CIGNA CHOICE FUND HSA PLAN
HEALTH SAVINGS ACCOUNT
Upon enrollment in the Cigna Choice Fund HSA health plan, you will receive a health plan insurance card from Cigna within 7-10 business days. You will present your insurance card when you obtain medical care or fill a prescription for claim processing purposes.
In addition, an HSA will be opened with the initial contribution from MAA and maintained on your behalf through HSABank. You will receive a Cigna Choice Fund Health Debit Card and welcome kit from HSABank. You can use this card to pay for eligible out-of-pocket expenses at the time of service or after.
You decide how and when to use the money in your HSA, up to the amount available in your account. You can use your HSA debit card to pay for qualified medical, dental and vision expenses at the time of service or upon receipt of a bill from a provider. You can also save the money in your HSA to use for future qualified expenses (i.e., in retirement). You won’t need to submit documentation to substantiate the charges made to your HSA debit card, but it’s important to keep your receipts for all expenses paid from your HSA for tax and recordkeeping purposes.
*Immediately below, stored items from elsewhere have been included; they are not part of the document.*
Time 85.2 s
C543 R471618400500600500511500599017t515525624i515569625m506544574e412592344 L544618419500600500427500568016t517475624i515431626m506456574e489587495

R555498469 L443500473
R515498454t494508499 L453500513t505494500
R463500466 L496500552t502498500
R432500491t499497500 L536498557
If there are funds available in your HSA, you decide whether or not to use the funds to pay all or a portion of the qualified expenses for which you are responsible, including amounts applied to your Deductible and Coinsurance. If there are no funds available in your HSA, you must use another form of payment to pay the provider the amount for which you are responsible.
When you obtain medical care or fill a prescription, a claim is submitted to Cigna. With the exception of Preventive Care, you will pay 100% of the cost of medical care and prescription drugs, either at the time of service or your provider will bill you directly, until you meet your Deductible.
Cigna processes your claim based on the covered expenses and negotiated discounts from in-network providers (if applicable), and applies your Deductible or Coinsurance for which you are responsible.
Cigna provides an Explanation of Benefits (EOB) to you and the provider outlining the details of your claim, including the amount paid to the provider by your plan and any amounts applied to your Deductible and Coinsurance for which you are responsible.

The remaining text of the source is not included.